Effects of bestatin on phagocytic cells in cyclophosphamide-treated mice

The low-molecular weight dipeptide bestatin is a potent inhibitor of aminopeptidase N and has been demonstrated to have antitumor and immunomodulatory effects. The effects of bestatin on interleukin (IL)-1 beta synthesis and release by peritoneal macrophages stimulated in vitro with lipopolysaccharide (LPS) from E. coli, the phagocytic and oxidative burst activity from peripheral blood monocytes and granulocytes and the number of blood leukocytes and blood picture in cyclophosphamide-treated mice were tested. Bestatin at doses of 1 and 0.1 mg/kg was injected into cyclophosphamide-treated mice ip five times on alternating days or ten times at 24 h intervals. The first dose of bestatin was administered 24 h after a single injection of cyclophosphamide at a dose of 350 mg/kg.

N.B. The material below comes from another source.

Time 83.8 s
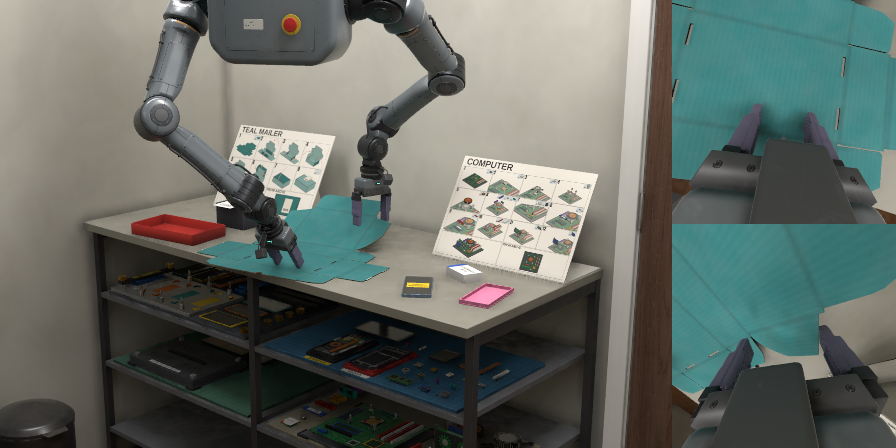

It was found that bestatin administered at doses of 1 and 0.1 mg/kg five times on alternating days increased the synthesis and release of IL-1 beta by resident peritoneal murine macrophages stimulated in vitro with LPS in cyclophosphamide-treated mice. The immuno-correcting action of bestatin on the picture of peripheral blood in cyclophosphamide-treated mice was primarily observed with young forms of neutrophilic granulocytes. The changes were observed irrespective of the dosage and the number of subsequent doses applied. Moreover, the administration of bestatin after pharmacological immunosuppression partially prevented the suppressive effects of cyclophosphamide on the oxidative burst activity of peripheral blood monocytes and stimulated the phagocytic activity of granulocytes.